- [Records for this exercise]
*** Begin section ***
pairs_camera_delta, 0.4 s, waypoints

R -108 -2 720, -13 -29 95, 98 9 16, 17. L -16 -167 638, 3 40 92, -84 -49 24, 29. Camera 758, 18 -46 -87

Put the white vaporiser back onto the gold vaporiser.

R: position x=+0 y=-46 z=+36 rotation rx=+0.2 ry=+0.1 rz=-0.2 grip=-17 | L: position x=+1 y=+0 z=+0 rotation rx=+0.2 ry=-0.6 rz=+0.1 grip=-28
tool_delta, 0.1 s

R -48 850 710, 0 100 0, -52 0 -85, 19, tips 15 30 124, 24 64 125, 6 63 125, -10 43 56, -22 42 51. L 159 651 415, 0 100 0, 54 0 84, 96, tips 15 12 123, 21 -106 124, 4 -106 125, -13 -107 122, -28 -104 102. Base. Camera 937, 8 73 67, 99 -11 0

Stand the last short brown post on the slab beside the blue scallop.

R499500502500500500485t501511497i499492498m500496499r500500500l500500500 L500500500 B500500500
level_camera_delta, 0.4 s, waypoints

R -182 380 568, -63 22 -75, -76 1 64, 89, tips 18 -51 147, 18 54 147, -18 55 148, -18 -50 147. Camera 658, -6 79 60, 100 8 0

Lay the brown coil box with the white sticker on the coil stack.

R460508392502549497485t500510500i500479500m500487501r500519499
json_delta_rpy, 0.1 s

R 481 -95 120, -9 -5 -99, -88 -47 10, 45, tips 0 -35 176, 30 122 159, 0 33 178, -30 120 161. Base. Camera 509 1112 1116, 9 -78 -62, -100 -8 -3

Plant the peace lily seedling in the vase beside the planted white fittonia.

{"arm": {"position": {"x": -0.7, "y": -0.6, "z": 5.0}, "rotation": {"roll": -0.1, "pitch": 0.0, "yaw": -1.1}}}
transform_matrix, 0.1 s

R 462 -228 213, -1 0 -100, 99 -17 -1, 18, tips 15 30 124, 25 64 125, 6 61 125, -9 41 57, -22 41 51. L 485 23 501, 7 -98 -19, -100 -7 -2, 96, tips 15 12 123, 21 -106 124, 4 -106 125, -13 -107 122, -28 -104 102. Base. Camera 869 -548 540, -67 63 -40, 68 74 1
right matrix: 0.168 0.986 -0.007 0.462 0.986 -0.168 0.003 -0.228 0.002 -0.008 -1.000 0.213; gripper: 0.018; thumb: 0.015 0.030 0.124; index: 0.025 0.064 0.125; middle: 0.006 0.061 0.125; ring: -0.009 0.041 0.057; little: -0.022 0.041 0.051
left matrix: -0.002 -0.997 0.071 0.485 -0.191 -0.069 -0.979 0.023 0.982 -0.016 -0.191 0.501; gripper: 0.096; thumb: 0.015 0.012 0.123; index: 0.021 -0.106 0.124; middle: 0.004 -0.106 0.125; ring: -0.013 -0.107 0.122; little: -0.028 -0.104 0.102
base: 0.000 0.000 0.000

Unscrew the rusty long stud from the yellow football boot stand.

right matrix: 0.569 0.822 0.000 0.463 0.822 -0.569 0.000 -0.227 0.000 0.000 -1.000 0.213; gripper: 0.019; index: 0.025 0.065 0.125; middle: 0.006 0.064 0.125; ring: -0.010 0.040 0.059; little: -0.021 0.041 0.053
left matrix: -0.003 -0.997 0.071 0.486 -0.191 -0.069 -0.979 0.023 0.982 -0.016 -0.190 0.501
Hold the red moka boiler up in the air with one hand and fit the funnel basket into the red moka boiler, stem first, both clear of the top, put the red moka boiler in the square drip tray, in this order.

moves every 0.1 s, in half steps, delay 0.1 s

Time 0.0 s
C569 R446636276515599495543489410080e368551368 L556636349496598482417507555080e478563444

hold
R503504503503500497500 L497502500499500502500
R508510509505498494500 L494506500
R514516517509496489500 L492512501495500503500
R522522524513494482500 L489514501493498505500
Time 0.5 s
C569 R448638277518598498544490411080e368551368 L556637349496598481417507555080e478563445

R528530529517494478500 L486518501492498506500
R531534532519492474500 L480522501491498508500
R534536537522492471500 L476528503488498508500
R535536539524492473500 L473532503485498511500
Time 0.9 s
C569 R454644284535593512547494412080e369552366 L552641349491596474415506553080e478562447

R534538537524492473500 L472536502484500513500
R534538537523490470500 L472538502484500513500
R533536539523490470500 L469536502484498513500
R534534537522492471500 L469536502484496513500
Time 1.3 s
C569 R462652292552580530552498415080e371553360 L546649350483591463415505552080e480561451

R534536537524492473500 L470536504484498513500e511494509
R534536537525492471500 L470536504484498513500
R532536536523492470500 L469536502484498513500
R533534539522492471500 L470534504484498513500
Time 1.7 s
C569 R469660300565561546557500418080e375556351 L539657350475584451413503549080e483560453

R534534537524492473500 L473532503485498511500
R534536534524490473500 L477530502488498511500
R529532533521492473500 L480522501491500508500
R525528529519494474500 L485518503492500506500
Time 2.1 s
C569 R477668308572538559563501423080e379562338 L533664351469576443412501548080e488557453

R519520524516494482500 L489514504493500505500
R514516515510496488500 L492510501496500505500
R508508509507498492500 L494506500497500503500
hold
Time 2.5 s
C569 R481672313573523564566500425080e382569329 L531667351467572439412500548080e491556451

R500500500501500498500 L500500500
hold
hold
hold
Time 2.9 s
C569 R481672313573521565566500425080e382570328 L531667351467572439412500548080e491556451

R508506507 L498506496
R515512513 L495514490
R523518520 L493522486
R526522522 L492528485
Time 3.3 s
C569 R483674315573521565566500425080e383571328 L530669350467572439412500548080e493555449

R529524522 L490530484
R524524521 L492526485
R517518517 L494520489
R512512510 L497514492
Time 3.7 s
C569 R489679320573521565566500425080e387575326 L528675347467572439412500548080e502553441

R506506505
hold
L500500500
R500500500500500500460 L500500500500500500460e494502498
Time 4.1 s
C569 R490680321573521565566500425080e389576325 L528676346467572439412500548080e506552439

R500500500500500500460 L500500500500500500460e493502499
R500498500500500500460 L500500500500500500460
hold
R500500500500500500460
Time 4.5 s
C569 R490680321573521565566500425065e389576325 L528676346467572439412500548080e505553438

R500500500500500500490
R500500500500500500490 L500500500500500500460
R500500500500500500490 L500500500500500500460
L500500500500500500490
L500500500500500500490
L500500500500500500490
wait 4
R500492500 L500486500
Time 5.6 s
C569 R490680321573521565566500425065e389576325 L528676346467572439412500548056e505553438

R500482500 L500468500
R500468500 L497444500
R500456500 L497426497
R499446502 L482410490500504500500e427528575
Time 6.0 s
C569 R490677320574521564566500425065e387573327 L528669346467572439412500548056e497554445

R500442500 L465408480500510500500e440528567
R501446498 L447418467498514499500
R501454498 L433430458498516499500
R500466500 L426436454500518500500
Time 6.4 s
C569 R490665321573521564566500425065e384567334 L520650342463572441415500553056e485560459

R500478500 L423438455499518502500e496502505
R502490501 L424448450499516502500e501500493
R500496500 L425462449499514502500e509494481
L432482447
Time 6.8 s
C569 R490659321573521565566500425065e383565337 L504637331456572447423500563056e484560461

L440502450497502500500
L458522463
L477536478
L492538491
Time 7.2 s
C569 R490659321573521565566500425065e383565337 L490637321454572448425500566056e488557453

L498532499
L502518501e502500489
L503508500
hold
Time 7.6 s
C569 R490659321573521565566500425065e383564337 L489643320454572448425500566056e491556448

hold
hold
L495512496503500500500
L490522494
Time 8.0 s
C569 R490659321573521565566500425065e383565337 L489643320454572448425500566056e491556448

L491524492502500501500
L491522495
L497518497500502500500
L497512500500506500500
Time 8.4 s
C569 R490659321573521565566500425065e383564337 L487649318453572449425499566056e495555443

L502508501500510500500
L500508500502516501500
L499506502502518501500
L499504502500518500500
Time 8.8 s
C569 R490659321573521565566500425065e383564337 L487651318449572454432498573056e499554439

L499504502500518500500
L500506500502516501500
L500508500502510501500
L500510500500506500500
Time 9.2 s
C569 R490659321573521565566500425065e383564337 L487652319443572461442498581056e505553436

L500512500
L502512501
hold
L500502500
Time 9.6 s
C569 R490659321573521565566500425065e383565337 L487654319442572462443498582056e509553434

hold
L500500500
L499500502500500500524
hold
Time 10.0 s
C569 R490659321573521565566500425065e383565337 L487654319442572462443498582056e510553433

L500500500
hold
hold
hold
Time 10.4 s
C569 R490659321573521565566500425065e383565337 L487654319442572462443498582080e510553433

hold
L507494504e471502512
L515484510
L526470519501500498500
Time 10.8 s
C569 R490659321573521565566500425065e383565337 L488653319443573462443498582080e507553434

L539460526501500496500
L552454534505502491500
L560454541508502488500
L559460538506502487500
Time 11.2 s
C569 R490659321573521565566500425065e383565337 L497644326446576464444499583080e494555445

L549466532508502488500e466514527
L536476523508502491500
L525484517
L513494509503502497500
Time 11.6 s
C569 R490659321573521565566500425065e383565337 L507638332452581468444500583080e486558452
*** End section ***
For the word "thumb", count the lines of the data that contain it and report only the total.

2